Tips for improving your kitchen profit – make or buy analysis

If your staffing is stretched in the kitchen, and you need to reduce costs or streamline production to ensure profitability and consistency, consider conducting a make or buy analysis. A make or buy analysis is a process used to determine whether it is more cost-effective to prepare an ingredient in-house or to purchase it from a supplier. Here are the key steps to follow to perform a make or buy analysis:

  1. Gather data on the cost of the raw ingredients, labour, and other overhead costs associated with preparing the ingredient in-house.
  2. Gather data on the cost of purchasing the ingredient from a supplier. This includes the cost of the ingredient itself, as well as any additional costs such as delivery or freight fees.
  3. Compare the full cost of preparing the ingredient in-house with the cost of purchasing it from a supplier semi or ready-made.
  4. Consider other factors such as the quality and availability of the ready-made ingredient and the consistency and reliability of the supplier.
  5. Make an honest appraisal of whether there will be any negative customer perception if you change to a ready-made purchased product instead of continuing to produce the ingredient in-house.
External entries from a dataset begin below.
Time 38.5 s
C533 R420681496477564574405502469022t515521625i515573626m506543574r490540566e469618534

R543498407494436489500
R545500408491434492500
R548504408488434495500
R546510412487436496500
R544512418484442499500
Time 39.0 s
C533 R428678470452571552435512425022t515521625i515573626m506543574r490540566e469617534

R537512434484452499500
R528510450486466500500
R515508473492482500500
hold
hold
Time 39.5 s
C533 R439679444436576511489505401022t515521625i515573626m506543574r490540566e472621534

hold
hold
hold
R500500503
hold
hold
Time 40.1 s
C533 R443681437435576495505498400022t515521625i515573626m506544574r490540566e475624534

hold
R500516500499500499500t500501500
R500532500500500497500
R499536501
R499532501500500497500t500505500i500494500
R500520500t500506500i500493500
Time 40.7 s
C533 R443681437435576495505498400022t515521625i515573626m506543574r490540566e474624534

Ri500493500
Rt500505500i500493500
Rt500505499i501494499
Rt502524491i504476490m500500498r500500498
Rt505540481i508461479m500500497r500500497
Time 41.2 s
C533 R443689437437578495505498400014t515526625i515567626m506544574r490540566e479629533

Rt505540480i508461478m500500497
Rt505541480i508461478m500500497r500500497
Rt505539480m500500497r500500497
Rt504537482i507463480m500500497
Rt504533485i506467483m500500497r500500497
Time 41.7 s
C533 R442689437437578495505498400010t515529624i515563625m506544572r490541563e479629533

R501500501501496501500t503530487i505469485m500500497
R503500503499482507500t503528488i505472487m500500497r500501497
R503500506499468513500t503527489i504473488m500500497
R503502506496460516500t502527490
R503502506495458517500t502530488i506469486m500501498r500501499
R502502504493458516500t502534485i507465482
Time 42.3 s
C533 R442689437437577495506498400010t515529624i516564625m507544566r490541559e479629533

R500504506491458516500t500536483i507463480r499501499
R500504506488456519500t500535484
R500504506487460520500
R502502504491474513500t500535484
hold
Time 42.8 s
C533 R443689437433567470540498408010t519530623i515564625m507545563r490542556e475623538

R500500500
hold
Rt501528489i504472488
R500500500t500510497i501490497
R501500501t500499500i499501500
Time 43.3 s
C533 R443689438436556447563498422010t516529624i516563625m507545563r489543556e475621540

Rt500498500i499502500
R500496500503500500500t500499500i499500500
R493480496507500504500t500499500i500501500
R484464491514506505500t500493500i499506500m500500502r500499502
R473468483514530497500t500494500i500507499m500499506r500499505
Most customers are more interested in a consistent quality, appropriate value for money product, not whether it was made from scratch in your premises or not.
  6. Make a decision on whether to prepare the ingredient in-house or to buy it in based on the results of this analysis.

Key take-away:

Maintaining profitability while staffing availability, ingredient cost and quality, power and other overhead costs are volatile requires regular reappraisal of how you do what you do. It’s likely you will have to make some changes that will be difficult to implement if they challenge your preconceived notions of how it ‘should be done’.

You may need to discuss commercial reality with some members of your kitchen team if they feel their creativity and integrity are being compromised.

The reality is, if your kitchen isn’t profitable, everyone’s out of a job.